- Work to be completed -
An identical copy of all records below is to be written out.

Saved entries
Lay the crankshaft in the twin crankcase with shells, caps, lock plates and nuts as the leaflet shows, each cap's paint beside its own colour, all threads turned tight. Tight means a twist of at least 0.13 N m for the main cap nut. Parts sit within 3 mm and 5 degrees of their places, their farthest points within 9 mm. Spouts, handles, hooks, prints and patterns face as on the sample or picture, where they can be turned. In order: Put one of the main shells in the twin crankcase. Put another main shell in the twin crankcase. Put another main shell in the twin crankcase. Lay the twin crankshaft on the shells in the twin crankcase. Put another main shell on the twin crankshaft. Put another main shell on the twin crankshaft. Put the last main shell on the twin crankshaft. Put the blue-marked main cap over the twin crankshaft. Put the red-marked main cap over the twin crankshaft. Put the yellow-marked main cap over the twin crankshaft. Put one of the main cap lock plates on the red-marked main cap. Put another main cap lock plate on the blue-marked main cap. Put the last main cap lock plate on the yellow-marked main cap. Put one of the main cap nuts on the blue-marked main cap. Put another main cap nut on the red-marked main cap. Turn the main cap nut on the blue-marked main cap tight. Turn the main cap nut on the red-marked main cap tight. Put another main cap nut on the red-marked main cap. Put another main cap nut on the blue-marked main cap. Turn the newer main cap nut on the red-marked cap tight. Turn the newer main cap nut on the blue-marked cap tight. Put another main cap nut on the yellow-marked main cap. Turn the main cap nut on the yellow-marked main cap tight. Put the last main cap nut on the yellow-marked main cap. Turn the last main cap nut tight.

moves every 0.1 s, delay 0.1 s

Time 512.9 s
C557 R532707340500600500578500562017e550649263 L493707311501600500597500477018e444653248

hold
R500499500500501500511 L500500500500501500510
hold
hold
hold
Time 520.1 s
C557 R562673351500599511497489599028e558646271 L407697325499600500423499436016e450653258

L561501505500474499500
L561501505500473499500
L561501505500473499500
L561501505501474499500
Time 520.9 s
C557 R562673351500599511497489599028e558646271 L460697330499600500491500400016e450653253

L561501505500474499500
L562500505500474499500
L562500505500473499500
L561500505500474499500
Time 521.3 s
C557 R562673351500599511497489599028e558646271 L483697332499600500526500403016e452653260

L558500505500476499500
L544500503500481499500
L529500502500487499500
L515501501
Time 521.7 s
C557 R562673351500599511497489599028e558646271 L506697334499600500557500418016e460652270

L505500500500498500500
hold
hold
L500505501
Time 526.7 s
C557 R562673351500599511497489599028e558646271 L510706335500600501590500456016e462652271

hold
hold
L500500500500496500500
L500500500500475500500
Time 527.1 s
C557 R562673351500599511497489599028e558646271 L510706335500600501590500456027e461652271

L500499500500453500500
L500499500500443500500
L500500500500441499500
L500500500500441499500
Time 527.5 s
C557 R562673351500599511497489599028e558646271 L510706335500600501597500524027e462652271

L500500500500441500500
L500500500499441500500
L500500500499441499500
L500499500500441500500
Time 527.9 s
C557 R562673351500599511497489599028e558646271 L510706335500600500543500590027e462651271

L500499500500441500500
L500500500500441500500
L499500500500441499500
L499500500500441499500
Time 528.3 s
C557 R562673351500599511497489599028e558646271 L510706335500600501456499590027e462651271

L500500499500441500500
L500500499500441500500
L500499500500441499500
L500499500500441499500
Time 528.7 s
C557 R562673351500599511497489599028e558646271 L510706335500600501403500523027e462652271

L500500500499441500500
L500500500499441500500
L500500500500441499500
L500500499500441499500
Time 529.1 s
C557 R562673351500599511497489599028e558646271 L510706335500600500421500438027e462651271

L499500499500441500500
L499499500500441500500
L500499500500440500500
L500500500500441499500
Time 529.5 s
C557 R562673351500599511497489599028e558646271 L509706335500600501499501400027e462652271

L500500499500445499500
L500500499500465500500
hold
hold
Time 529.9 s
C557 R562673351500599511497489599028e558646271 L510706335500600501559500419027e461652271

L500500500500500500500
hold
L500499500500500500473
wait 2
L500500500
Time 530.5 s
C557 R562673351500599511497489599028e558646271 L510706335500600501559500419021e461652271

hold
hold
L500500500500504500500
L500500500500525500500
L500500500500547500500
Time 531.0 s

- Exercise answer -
Lay the crankshaft in the twin crankcase with shells, caps, lock plates and nuts as the leaflet shows, each cap's paint beside its own colour, all threads turned tight. Tight means a twist of at least 0.13 N m for the main cap nut. Parts sit within 3 mm and 5 degrees of their places, their farthest points within 9 mm. Spouts, handles, hooks, prints and patterns face as on the sample or picture, where they can be turned. In order: Put one of the main shells in the twin crankcase. Put another main shell in the twin crankcase. Put another main shell in the twin crankcase. Lay the twin crankshaft on the shells in the twin crankcase. Put another main shell on the twin crankshaft. Put another main shell on the twin crankshaft. Put the last main shell on the twin crankshaft. Put the blue-marked main cap over the twin crankshaft. Put the red-marked main cap over the twin crankshaft. Put the yellow-marked main cap over the twin crankshaft. Put one of the main cap lock plates on the red-marked main cap. Put another main cap lock plate on the blue-marked main cap. Put the last main cap lock plate on the yellow-marked main cap. Put one of the main cap nuts on the blue-marked main cap. Put another main cap nut on the red-marked main cap. Turn the main cap nut on the blue-marked main cap tight. Turn the main cap nut on the red-marked main cap tight. Put another main cap nut on the red-marked main cap. Put another main cap nut on the blue-marked main cap. Turn the newer main cap nut on the red-marked cap tight. Turn the newer main cap nut on the blue-marked cap tight. Put another main cap nut on the yellow-marked main cap. Turn the main cap nut on the yellow-marked main cap tight. Put the last main cap nut on the yellow-marked main cap. Turn the last main cap nut tight.

moves every 0.1 s, delay 0.1 s

Time 512.9 s
C557 R532707340500600500578500562017e550649263 L493707311501600500597500477018e444653248

hold
R500499500500501500511 L500500500500501500510
hold
hold
hold
Time 520.1 s
C557 R562673351500599511497489599028e558646271 L407697325499600500423499436016e450653258

L561501505500474499500
L561501505500473499500
L561501505500473499500
L561501505501474499500
Time 520.9 s
C557 R562673351500599511497489599028e558646271 L460697330499600500491500400016e450653253

L561501505500474499500
L562500505500474499500
L562500505500473499500
L561500505500474499500
Time 521.3 s
C557 R562673351500599511497489599028e558646271 L483697332499600500526500403016e452653260

L558500505500476499500
L544500503500481499500
L529500502500487499500
L515501501
Time 521.7 s
C557 R562673351500599511497489599028e558646271 L506697334499600500557500418016e460652270

L505500500500498500500
hold
hold
L500505501
Time 526.7 s
C557 R562673351500599511497489599028e558646271 L510706335500600501590500456016e462652271

hold
hold
L500500500500496500500
L500500500500475500500
Time 527.1 s
C557 R562673351500599511497489599028e558646271 L510706335500600501590500456027e461652271

L500499500500453500500
L500499500500443500500
L500500500500441499500
L500500500500441499500
Time 527.5 s
C557 R562673351500599511497489599028e558646271 L510706335500600501597500524027e462652271

L500500500500441500500
L500500500499441500500
L500500500499441499500
L500499500500441500500
Time 527.9 s
C557 R562673351500599511497489599028e558646271 L510706335500600500543500590027e462651271

L500499500500441500500
L500500500500441500500
L499500500500441499500
L499500500500441499500
Time 528.3 s
C557 R562673351500599511497489599028e558646271 L510706335500600501456499590027e462651271

L500500499500441500500
L500500499500441500500
L500499500500441499500
L500499500500441499500
Time 528.7 s
C557 R562673351500599511497489599028e558646271 L510706335500600501403500523027e462652271

L500500500499441500500
L500500500499441500500
L500500500500441499500
L500500499500441499500
Time 529.1 s
C557 R562673351500599511497489599028e558646271 L510706335500600500421500438027e462651271

L499500499500441500500
L499499500500441500500
L500499500500440500500
L500500500500441499500
Time 529.5 s
C557 R562673351500599511497489599028e558646271 L509706335500600501499501400027e462652271

L500500499500445499500
L500500499500465500500
hold
hold
Time 529.9 s
C557 R562673351500599511497489599028e558646271 L510706335500600501559500419027e461652271

L500500500500500500500
hold
L500499500500500500473
wait 2
L500500500
Time 530.5 s
C557 R562673351500599511497489599028e558646271 L510706335500600501559500419021e461652271

hold
hold
L500500500500504500500
L500500500500525500500
L500500500500547500500
Time 531.0 s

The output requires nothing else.